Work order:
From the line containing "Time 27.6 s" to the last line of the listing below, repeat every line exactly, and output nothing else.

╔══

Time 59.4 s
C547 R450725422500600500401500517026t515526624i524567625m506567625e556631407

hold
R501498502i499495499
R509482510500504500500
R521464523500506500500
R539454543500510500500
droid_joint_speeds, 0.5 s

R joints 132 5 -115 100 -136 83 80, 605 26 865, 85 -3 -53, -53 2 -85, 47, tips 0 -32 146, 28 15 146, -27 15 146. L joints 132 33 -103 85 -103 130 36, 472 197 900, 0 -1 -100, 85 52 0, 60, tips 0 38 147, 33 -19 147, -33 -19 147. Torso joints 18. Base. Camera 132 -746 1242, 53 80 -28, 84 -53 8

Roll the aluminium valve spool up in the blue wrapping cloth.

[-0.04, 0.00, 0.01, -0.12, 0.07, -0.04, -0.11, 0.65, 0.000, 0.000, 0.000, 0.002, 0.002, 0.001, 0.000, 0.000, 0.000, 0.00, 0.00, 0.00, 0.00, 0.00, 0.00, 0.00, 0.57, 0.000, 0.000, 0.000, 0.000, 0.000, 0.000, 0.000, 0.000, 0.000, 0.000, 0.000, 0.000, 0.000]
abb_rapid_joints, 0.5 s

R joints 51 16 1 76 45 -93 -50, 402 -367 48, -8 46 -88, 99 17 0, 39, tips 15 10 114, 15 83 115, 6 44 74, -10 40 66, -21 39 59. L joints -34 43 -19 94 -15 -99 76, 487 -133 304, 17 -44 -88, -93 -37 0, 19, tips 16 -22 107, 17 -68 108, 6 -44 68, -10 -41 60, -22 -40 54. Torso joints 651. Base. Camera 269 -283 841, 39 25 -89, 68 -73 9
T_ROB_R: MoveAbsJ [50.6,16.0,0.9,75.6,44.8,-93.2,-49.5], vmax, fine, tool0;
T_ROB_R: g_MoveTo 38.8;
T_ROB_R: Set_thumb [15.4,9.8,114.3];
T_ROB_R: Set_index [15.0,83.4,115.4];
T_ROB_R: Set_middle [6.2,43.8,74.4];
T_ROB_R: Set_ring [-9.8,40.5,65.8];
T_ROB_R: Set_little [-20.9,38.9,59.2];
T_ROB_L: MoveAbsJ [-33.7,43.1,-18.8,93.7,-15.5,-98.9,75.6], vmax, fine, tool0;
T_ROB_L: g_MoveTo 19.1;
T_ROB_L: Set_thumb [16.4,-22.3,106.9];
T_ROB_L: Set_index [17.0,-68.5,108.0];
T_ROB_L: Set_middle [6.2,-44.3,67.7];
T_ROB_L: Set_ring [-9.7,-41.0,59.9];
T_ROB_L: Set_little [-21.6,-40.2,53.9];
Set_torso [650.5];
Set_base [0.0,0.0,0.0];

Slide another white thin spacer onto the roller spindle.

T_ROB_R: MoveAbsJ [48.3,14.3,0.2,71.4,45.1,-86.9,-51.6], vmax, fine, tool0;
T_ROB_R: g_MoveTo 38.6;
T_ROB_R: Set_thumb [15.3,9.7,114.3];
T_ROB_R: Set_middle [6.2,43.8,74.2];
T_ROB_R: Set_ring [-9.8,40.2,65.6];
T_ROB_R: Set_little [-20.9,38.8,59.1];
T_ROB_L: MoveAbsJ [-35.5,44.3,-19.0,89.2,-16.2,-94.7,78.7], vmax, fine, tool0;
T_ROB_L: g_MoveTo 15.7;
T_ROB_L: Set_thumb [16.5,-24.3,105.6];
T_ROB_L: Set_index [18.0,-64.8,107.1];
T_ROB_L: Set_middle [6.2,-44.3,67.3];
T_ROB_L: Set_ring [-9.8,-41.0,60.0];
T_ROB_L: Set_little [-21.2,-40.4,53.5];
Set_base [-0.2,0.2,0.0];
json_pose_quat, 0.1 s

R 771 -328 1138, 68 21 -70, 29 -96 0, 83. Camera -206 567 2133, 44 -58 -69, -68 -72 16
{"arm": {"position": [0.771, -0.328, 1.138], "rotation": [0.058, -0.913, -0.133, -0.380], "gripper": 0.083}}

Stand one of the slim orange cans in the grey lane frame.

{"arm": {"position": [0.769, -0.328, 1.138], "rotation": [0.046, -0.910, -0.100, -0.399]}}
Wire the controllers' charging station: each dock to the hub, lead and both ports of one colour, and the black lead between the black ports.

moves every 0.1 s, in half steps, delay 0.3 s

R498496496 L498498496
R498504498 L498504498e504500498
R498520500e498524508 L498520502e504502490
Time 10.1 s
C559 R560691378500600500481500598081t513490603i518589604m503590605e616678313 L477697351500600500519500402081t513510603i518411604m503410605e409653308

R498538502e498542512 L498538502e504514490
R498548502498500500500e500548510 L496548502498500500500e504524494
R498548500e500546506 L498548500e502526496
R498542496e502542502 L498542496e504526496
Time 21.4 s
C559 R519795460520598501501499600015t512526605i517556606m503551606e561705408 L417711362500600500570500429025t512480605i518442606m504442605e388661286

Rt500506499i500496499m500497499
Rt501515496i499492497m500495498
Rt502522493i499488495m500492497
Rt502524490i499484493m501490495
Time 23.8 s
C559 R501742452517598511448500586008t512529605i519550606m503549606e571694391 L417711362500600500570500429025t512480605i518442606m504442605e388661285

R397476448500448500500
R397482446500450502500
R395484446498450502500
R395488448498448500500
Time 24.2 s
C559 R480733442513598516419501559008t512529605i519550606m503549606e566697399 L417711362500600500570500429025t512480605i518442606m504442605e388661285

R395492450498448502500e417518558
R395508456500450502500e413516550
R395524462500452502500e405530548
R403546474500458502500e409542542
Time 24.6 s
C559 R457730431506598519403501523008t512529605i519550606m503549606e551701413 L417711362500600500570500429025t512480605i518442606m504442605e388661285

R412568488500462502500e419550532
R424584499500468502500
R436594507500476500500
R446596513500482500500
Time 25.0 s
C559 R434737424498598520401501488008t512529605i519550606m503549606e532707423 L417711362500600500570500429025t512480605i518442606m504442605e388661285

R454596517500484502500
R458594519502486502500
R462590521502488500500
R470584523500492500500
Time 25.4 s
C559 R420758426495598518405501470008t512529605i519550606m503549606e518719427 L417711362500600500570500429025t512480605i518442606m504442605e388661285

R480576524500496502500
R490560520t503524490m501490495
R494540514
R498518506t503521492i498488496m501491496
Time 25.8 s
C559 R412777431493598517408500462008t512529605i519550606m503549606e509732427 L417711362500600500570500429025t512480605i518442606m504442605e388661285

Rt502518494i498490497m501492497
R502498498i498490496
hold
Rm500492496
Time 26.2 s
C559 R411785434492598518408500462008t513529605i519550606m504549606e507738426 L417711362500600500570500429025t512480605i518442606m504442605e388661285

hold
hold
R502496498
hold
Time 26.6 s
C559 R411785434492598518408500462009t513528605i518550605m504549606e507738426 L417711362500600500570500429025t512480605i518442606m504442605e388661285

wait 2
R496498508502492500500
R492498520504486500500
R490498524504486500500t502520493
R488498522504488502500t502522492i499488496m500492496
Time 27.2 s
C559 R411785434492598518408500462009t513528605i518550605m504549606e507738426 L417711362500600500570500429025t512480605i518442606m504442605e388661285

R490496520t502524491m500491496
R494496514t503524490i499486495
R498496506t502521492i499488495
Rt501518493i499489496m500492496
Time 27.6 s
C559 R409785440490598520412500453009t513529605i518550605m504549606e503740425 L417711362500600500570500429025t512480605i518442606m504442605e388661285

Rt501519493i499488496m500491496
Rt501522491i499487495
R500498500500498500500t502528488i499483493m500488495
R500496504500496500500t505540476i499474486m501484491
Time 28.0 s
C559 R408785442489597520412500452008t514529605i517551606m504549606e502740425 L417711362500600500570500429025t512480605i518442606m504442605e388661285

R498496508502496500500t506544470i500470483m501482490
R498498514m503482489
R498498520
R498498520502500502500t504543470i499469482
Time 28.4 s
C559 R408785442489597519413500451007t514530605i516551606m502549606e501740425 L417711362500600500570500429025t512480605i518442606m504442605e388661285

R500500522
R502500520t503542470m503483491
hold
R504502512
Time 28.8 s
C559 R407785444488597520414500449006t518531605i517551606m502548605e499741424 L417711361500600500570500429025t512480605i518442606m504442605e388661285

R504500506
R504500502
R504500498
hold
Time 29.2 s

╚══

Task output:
Time 27.6 s
C559 R409785440490598520412500453009t513529605i518550605m504549606e503740425 L417711362500600500570500429025t512480605i518442606m504442605e388661285

Rt501519493i499488496m500491496
Rt501522491i499487495
R500498500500498500500t502528488i499483493m500488495
R500496504500496500500t505540476i499474486m501484491
Time 28.0 s
C559 R408785442489597520412500452008t514529605i517551606m504549606e502740425 L417711362500600500570500429025t512480605i518442606m504442605e388661285

R498496508502496500500t506544470i500470483m501482490
R498498514m503482489
R498498520
R498498520502500502500t504543470i499469482
Time 28.4 s
C559 R408785442489597519413500451007t514530605i516551606m502549606e501740425 L417711362500600500570500429025t512480605i518442606m504442605e388661285

R500500522
R502500520t503542470m503483491
hold
R504502512
Time 28.8 s
C559 R407785444488597520414500449006t518531605i517551606m502548605e499741424 L417711361500600500570500429025t512480605i518442606m504442605e388661285

R504500506
R504500502
R504500498
hold
Time 29.2 s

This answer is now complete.